Is this just from the
sublimation of dry ice? Or could it possibly be some kind of fog - water - created by
organisms living in that pool? Is life creating its own local atmosphere - oxygen,
nitrogen, and methane? Oxygen is a volatile gas, easily combined with other elements.
It takes life to keep it stable in the atmosphere. Life survives because it is
opportunistic. Life will carve a niche out of anything and everything it can
grab a hold on, no matter how tenuous that hold may be. We are beginning to see the
possibilities of life everywhere as we explore our own planet's deepest seas, volcanic
muds, coldest deserts, and the sunless chemistry of caves.
Lacking the protective blanket of greenhouse gases that Earth has, could the ultra violet
radiation constantly bathing the surface of Mars be a valuable source of energy and
nutrition for Martian organisms? Living things on Earth use a certain amount of ultra
violet to their benefit - for instance, the manufacturing of vitamin D. The question really
isn't about whether or not an organism could use it. The question is: why wouldn't an
organism on Mars fully utilize all that abundant energy coming from ultra violet radiation?

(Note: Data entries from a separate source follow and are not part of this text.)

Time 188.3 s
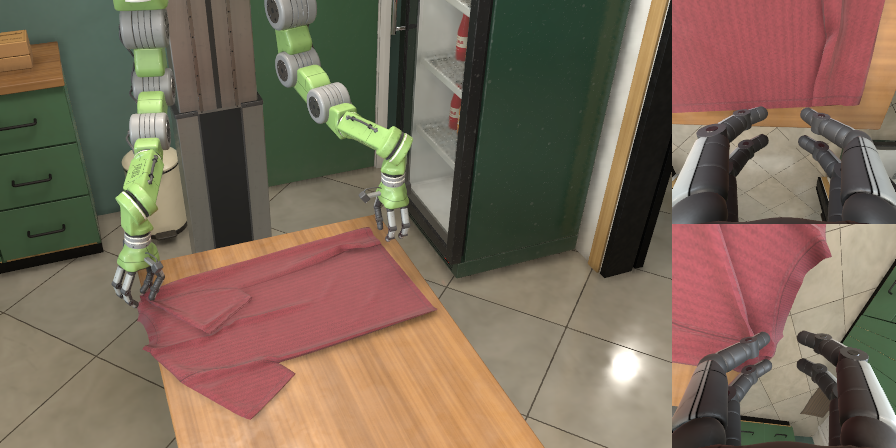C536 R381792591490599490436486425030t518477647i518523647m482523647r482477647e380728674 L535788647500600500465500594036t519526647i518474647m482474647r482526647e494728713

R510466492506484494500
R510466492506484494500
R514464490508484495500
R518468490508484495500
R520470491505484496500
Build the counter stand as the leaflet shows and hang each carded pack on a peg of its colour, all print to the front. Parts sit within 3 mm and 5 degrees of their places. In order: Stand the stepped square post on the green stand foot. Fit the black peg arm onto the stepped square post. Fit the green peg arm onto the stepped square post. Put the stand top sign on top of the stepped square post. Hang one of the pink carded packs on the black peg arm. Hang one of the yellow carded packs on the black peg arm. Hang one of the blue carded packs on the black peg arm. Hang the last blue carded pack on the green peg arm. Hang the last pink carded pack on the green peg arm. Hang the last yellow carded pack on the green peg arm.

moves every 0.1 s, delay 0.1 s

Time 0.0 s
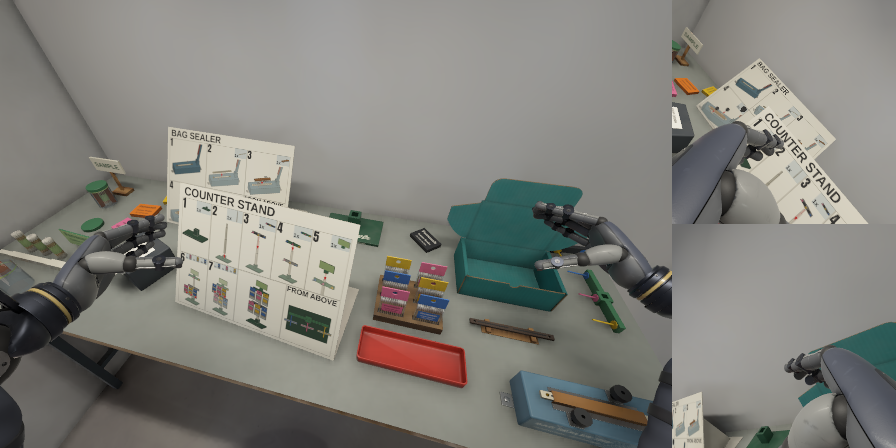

Life needs water. Where and how it gets water really doesn't matter. Organisms on
Mars probably get water from below. But organisms can make their own microclimate at
the surface by directly causing ice nucleation. In his book, The Ages of Gaia, James
Lovelock talks about bacteria synthesizing macromolecules that can induce freezing in
water droplets, essentially making their own rain and oxygen. By synthesizing
macromolecules in the sublimating carbon dioxide ice, can Martian bacteria do the same?
Most likely they can. Most likely they do. Most likely they have to.